A Look Back: Smalltown KVMR Wins National Award for Post- 9/11 Programming

Here's a unique look back at the history of KVMR when we won national honors for our partnernships, collaborations and programming in the wake of the September 11th tragedies. This is a NFCB/KVMR press release about the award.  Ten years later, we're not getting older, we're getting bolder. And we hope you'll support this kind of independent media, diverse music programming and become a new or renewing KVMR member with your financial support.

 

 

 

 

Smalltown KVMR Wins National Award for Post- 9/11 Programming

       Nevada City, California, radio station KVMR-FM (89.5 FM and kvmr.org ) has won a top national award for its ongoing programming and arts partnerships in the after

       Nevada City, California, radio station KVMR-FM (89.5 FM and kvmr.org ) has won a top national award for its ongoing programming and arts partnerships in the aftermath of the September 11th attacks.
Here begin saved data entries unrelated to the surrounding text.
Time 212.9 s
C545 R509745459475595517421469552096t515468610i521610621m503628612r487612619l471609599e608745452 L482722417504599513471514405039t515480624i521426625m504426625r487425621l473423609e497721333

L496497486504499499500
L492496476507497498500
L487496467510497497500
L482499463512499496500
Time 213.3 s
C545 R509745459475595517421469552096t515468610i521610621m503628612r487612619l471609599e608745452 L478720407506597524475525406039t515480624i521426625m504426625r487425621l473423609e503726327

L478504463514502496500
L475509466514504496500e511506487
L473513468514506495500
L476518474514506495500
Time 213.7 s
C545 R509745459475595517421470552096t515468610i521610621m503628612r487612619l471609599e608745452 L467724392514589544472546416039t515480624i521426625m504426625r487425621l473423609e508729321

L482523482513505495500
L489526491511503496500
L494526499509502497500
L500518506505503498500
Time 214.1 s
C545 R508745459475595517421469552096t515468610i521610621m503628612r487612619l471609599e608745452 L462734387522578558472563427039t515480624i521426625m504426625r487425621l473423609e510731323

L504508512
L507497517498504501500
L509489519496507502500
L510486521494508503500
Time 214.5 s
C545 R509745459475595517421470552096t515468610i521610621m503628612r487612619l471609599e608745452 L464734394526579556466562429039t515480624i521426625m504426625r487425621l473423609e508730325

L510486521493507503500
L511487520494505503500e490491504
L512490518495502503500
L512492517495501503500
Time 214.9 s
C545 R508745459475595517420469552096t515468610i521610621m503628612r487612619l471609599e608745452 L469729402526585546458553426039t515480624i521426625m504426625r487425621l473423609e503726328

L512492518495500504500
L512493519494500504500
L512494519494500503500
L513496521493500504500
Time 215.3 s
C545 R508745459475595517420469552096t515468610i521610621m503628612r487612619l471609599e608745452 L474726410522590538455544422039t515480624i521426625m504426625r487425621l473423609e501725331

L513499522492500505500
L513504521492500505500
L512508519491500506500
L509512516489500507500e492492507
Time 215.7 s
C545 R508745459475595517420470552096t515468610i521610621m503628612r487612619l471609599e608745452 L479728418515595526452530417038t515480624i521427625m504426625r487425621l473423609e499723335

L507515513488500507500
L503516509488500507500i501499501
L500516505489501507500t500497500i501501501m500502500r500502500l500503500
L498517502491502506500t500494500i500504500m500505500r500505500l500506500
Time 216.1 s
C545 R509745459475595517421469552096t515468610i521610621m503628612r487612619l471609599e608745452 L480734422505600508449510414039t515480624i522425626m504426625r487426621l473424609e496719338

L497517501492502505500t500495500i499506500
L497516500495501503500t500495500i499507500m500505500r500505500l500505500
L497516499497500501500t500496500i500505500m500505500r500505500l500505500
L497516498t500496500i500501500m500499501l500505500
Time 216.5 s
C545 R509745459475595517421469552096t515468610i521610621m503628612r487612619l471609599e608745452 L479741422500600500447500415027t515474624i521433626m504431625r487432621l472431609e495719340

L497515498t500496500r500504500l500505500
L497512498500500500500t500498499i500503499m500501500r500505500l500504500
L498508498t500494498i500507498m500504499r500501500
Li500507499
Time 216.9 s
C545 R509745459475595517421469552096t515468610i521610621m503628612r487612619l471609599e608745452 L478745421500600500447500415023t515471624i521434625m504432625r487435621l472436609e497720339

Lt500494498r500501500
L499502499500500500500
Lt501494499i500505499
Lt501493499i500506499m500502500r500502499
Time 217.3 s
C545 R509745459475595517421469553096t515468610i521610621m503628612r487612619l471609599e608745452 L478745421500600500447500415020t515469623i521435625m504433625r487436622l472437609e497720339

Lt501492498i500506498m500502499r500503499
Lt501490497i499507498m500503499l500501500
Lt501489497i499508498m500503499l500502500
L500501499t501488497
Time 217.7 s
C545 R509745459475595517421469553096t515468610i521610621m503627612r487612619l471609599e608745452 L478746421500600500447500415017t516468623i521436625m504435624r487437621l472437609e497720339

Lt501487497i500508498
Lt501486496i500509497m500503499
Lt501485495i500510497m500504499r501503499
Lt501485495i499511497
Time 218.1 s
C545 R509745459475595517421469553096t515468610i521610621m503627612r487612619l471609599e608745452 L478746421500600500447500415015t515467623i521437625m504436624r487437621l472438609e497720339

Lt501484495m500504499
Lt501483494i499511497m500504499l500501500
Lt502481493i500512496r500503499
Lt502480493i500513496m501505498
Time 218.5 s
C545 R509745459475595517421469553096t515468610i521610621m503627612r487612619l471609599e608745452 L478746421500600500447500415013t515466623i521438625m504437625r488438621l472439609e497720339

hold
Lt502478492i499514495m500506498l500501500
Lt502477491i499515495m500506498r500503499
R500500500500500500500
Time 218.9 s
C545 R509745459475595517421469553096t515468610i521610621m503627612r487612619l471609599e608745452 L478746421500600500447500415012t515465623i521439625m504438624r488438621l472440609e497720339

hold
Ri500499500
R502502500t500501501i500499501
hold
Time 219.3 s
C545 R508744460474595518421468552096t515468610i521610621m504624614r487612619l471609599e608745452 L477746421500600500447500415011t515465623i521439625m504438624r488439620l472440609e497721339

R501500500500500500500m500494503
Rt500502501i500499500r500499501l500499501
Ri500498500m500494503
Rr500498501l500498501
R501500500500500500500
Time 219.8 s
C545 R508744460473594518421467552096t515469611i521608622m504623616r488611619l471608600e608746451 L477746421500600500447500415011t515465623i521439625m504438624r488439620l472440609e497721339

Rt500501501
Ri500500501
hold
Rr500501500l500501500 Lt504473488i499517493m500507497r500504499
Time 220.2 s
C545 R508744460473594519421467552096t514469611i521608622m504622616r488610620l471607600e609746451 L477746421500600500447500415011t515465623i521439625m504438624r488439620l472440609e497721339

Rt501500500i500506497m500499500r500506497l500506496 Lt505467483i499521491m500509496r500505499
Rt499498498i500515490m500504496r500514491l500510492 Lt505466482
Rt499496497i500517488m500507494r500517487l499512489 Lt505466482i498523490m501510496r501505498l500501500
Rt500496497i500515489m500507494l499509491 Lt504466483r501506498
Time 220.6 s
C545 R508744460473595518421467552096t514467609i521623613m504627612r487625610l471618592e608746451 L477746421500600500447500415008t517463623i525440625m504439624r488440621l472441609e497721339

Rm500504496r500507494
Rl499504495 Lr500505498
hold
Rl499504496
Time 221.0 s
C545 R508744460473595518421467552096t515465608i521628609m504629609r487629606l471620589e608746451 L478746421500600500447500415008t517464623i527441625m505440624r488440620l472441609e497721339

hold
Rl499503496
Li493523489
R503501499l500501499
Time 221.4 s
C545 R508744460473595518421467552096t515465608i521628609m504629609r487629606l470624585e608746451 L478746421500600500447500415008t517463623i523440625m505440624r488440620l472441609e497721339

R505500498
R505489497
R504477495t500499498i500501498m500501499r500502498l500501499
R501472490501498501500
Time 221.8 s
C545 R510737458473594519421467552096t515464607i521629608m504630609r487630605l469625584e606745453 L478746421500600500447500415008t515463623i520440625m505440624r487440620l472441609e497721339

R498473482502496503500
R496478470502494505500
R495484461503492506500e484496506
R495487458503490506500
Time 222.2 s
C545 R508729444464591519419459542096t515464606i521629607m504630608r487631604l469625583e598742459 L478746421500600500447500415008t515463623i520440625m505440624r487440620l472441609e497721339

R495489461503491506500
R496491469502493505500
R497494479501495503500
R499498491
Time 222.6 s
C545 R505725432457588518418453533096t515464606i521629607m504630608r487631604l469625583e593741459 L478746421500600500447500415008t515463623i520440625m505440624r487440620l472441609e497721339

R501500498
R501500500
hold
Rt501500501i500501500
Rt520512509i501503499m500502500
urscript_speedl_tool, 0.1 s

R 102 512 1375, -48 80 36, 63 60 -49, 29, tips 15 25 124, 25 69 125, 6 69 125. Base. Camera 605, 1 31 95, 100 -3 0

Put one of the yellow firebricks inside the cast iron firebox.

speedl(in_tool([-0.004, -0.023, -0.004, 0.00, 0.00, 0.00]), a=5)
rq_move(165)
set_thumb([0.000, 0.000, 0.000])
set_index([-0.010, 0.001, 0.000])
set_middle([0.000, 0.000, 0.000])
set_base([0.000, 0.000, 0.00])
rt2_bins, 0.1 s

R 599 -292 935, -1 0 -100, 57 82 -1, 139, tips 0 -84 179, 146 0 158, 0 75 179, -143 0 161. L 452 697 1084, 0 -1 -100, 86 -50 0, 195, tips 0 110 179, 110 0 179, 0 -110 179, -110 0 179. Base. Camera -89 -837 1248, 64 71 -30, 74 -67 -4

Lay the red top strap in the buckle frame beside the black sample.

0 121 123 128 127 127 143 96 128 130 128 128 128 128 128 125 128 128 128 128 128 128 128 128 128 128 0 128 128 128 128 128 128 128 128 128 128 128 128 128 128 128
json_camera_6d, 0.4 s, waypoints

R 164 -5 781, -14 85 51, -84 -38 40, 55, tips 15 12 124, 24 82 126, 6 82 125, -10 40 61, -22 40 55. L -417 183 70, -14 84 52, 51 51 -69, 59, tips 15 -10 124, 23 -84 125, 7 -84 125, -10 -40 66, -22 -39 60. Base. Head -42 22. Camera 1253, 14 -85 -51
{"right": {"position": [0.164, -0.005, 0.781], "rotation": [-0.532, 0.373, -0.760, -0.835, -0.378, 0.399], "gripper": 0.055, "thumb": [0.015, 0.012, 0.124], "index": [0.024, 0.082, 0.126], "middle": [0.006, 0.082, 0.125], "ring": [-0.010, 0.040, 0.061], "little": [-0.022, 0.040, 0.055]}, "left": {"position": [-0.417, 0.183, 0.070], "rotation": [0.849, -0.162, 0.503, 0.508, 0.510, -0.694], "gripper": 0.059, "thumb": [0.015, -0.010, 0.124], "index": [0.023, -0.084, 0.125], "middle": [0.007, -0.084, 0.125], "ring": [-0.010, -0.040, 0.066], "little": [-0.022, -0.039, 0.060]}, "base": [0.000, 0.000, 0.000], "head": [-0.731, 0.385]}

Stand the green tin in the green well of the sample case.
     The non-commercial, eclectic station was presented the 2003 Community Impact Award by the National Federation of Community Broadcasters (NFCB), an organization of 176 independent radio stations across the country, at the group’s Golden Reel Awards ceremony Friday (March 22)  in San Francisco.

     The Impact Award is the only one presented by NFCB to a station as a whole and honors a station for making a positive, noticeable impact on its community, primarily through the use of its airtime, according to NFCB President Carol Pierson..

     Judges cited KVMR’s work  with a range of local arts groups, activist organizations, independent producers and area businesses, leading to what Pierson calls the “creative approach KVMR has taken to programming in the post 9/11 era.”

     “The partnerships and collaborations that KVMR has created, nurtured and entered into reflect the deep reach the station has in your community,” Pierson told about 500 people at the awards luncheon.

    The Nevada City station’s general manager, Brian Terhorst, called the award “a true team effort” by the station’s staff and its 250 volunteers “working with dedicated community groups, inspired individuals and our shared values and visions.”

     KVMR Program Director Steve Baker accepted the award on behalf of the station at the NFCB’s annual conference, saying the station has worked “to resonate ever closer to our community’s heart, soul and imagination,” particularly on sometimes controversial issues. “Our listeners know we’re not ‘tag along’ radio, “ he said.    

     Baker cited last October’s dusk-to-dawn peace vigil, “The Awakening,” as symbolizing the “unique” collaborations the station has done with local groups.  It  featured over 70 performances by some 200 different musicians, writers, actors and other artists and was designed as a “made-for-radio” event broadcast live on the station.

      Terhorst says he’s “especially proud” of special event programming like “The Awakening,” as well as the station’s numerous other live remote music, cultural and public affairs  broadcasts “as a way of reaching in and out to our community.” 

      The “Awakening” event – with 1,500 people attending -- was coordinated by experimental music composer Terry Riley, folksinger U. Utah Phillips and producer Mikail Graham.  In accepting the award, Baker praised the trio and called it “a breath-taking reminder that small towns can have big ideas – especially when there’s a community radio station there willing to broadcast the results.”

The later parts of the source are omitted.